Mais au-delà des questions de genre, réintégrer la vasectomie dans l’histoire et l’actualité de la contraception permet de décaler le regard sur les enjeux politiques de la procréation. Et de poser une question toute simple: alors les gars, quand est-ce que vous vous y mettez?

L’autrice

Élodie Serna est docteure en histoire contemporaine. En 2018, elle a soutenu à l’université de Genève sa thèse préparée sous la direction de Sylvie Aprile et Sandrine Kott, Faire et défaire la virilité. Les stérilisations masculines volontaires en Europe dans l’entre-deux-guerres, à paraître en novembre 2021 aux Presses universitaires de Rennes (PUR). Chercheuse indépendante associée à l’université de Lille, elle poursuit ses travaux de recherche, notamment au croisement de l’histoire de la médecine et de la sexualité.

Le livre sera en librairies le 21 mai (préachat chez l’éditeur).

Statut de l’ouvrage: offert par l’autrice.

Article publié dans Le Réfractaire, journal animé par May Picqueray (n° 39, mai 1978)

C’est lorsqu’un livre comme celui d’Élodie Serna paraît que l’on réalise qu’il n’existait rien sur le sujet qu’il traite. Or, même si nous sommes loin de la clandestinité et de l’opprobre des années 1930 – 10 000 hommes se font stériliser chaque année en France, depuis la loi de 2001 – la vasectomie demeure mal connue. Et que dire de son histoire médicale, et plus encore de son histoire politique!

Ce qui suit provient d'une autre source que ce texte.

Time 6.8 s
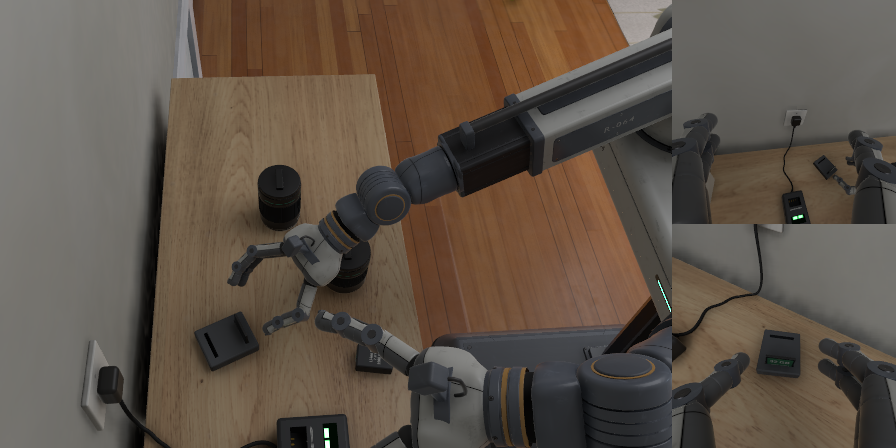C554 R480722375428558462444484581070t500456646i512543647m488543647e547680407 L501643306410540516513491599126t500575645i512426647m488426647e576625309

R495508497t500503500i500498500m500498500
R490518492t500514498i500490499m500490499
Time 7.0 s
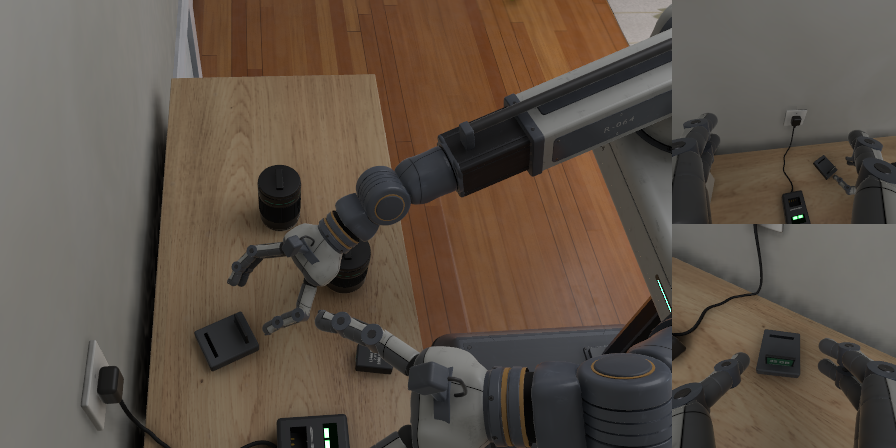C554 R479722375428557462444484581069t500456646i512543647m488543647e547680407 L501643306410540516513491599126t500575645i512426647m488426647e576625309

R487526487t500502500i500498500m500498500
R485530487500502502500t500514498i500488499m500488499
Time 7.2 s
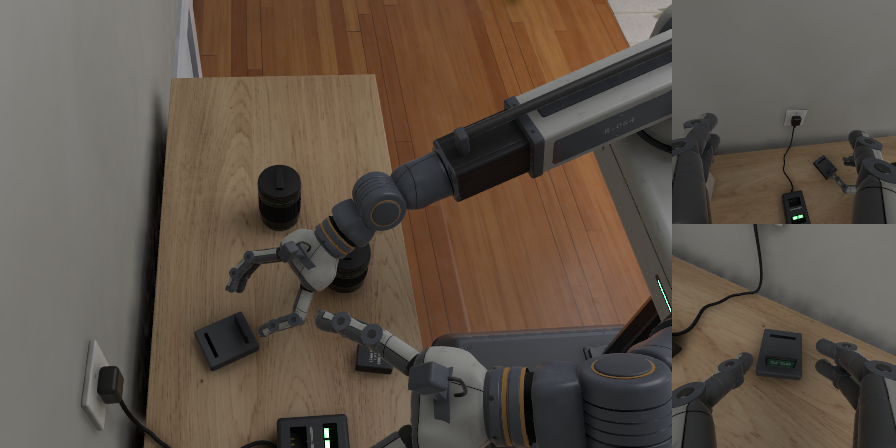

Tout le monde a des «images» en tête, des associations d’idées: stérilisations forcées (féminines surtout) dans les régimes totalitaires et les démocraties (il s’agit de femmes pauvres et·ou déviantes); stérilisations encouragées par l’offre d’une prime (transistor ou réveil) en Inde… Mais combien, y compris dans les milieux libertaires connaissent l’histoire du véritable réseau européen qui s’est tissé, à partir de l’Autriche, pour permettre aux camarades qui le souhaitaient de se faire opérer. Son action donna pourtant lieu à force surveillance policière, poursuites et condamnations. Il se prolongea par la suite dans le mouvement des Jeunes libertaires où militèrent les ami·e·s Hellyette Bess, Marcel Viaud, André Bernard… C’est tout un pan de l’action anarchiste dans le domaine de la contraception masculine et·ou du refus d’enfanter, une histoire militante qui s’est interrompue pour l’essentiel au milieu des années 1970, qui est décrit ici pour la première fois.

La vasectomie s’inscrit aussi, depuis les mêmes années 70, dans une recherche associative (plutôt que relevant du militantisme politique) sur la contraception masculine. La relative facilité, au moins pour les pères de famille, d’accéder aujourd’hui à l’«opération vasectomie» fait d’autant mieux ressortir les assignations plus contraignantes à la reproduction dont les femmes font l’objet. L’autrice évoque d’ailleurs les relations nécessairement contradictoires, voire conflictuelles, que les féministes entretiennent avec les hommes partisans – et parfois exagérément fiers – de la vasectomie. De ce point de vue, on peut se féliciter que le sujet soit aujourd’hui (et enfin!) traité par une femme.

Le livre directement publié par Libertalia au format poche permettra aux militant·e·s et aux curieux et curieuses de se réapproprier une histoire mal connue et de s’informer sur une question située à l’exacte intersection de l’intime et du politique. Celles et ceux qui voudront approfondir l’étude du sujet, notamment resitué dans l’histoire de la médicalisation du corps et du sexe se reporteront avec profit au texte complet de la thèse d’Élodie Serna, qui sera publié en novembre prochain aux Presse universitaires de Rennes (PUR) et dont je signalerai la parution.